Since the Digital News Report began tracking respondents’ main source of news, social networks have steadily replaced news websites as a primary source for younger audiences overall, with 39% of social natives (18–24s) across 12 markets now using social media as their main source of news, compared with 34% who prefer to go direct to a news website or app. They also find that social natives are far more likely to access news using ‘side-door’ sources such as social media, aggregator sites, and search engines than older groups.
The social media landscape continues to evolve dramatically, with new social networks like TikTok entering the field as well as existing platforms like Instagram and Telegram gaining markedly in popularity among young audiences. As social natives shift their attention away from Facebook (or in many cases never really start using it), more visually focused platforms such as Instagram, TikTok, and YouTube have become increasingly popular for news among this group.
Use of TikTok for news has increased fivefold among 18–24s across all markets over just three years, from 3% in 2020 to 15% in 2022, while YouTube is increasingly popular among young people in Eastern Europe, Asia-Pacific, and Latin America.
As more news outlets and formats compete for audiences’ time and attention, we continue to see longer-term falls in interest and trust in news across age groups and markets – particularly among younger audiences. Under 35s are the lowest-trusting age groups, with only a third (37%) of both 18–24s and 25–34s across all markets saying they trust most news most of the time, compared with nearly half of those 55 and older (47%).
Young people also increasingly choose to avoid the news, with substantial rises in avoidance among social natives since we last asked this question in 2019. Across all markets, around four in ten under 35s often or sometimes avoid the news now, compared with a third (36%) of those 35 and older.
As the digital media environment rapidly evolves and more young adults who grew up with social media enter our sample, key differences among younger news audiences continue to crystallise.

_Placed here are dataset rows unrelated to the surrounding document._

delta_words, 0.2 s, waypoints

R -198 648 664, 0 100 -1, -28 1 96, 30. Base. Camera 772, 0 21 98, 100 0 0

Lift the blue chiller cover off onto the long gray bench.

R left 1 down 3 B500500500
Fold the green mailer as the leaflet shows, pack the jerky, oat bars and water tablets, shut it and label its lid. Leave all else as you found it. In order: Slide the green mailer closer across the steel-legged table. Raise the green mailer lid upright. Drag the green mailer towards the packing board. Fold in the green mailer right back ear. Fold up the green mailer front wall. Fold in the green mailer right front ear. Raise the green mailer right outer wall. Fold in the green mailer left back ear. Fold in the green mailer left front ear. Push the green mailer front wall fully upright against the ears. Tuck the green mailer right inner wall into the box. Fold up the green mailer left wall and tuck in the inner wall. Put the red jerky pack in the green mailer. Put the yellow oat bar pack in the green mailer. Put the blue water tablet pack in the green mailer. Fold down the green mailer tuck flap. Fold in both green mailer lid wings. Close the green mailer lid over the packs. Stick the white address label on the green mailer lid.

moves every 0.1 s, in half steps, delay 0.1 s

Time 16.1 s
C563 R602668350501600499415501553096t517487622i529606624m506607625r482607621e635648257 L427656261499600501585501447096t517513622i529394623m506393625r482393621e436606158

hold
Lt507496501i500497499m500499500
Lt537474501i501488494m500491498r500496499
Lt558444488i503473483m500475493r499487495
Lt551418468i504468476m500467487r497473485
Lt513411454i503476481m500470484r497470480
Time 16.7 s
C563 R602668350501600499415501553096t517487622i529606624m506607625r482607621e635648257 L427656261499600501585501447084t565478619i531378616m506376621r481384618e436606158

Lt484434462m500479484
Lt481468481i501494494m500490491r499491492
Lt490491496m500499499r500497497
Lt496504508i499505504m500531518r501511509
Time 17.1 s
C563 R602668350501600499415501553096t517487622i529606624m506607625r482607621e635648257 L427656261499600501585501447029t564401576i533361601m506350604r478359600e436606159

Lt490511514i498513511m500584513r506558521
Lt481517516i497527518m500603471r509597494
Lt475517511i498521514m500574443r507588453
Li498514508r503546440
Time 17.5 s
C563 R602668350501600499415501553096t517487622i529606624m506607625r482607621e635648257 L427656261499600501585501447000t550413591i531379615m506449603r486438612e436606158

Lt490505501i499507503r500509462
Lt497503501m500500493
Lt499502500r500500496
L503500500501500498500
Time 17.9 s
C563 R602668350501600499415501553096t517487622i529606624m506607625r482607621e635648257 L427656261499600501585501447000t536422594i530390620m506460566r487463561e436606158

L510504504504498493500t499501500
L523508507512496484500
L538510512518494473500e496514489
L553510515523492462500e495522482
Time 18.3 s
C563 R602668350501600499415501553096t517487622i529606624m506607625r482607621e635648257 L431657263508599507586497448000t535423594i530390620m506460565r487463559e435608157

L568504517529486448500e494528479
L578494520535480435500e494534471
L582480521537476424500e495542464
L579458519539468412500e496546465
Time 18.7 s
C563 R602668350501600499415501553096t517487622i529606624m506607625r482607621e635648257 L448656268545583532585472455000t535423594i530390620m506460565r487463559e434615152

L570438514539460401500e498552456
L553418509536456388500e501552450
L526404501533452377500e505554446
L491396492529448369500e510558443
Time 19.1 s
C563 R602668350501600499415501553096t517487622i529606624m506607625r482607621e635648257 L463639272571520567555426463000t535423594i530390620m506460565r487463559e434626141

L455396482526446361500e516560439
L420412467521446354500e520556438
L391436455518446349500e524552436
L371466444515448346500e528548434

The point here is not simply that some of young people’s behaviours and preferences are different from those of older people. They long have been. It is that the differences seem to be growing, even between social natives and digital natives. Many of these shifts in behaviours are so fundamental that they appear unlikely to be reversed with time. The youngest cohort represents a more casual, less loyal news user. Social natives’ reliance on social media and weak connection with brands make it harder for media organisations to attract and engage them.
At the same time, younger audiences are also particularly suspicious and less trusting of all information. This, along with the often-depressing nature of news and the overwhelming amount of information they encounter in their daily lives, makes young people sceptical of news organisations’ agendas and increasingly likely to avoid the news – or at least certain types of news. While young people do not all have the same needs, many are looking for more diverse voices and perspectives and for stories that don’t depress and upset them.
Social natives in particular have increasingly moved towards new visual social networks – but they are not simply all TikTokers, nor do they all have limited attention spans when it comes to serious information. Young people like a range of formats and media, from text to video to audio, and are drawn to information that is curated for them. There will continue to be a place for text, video, audio, and still imagery – sometimes all in one piece of content. And there will be a place for both the serious, impartial tones of traditional media and more casual, entertaining, or advocacy-centred approaches to covering news.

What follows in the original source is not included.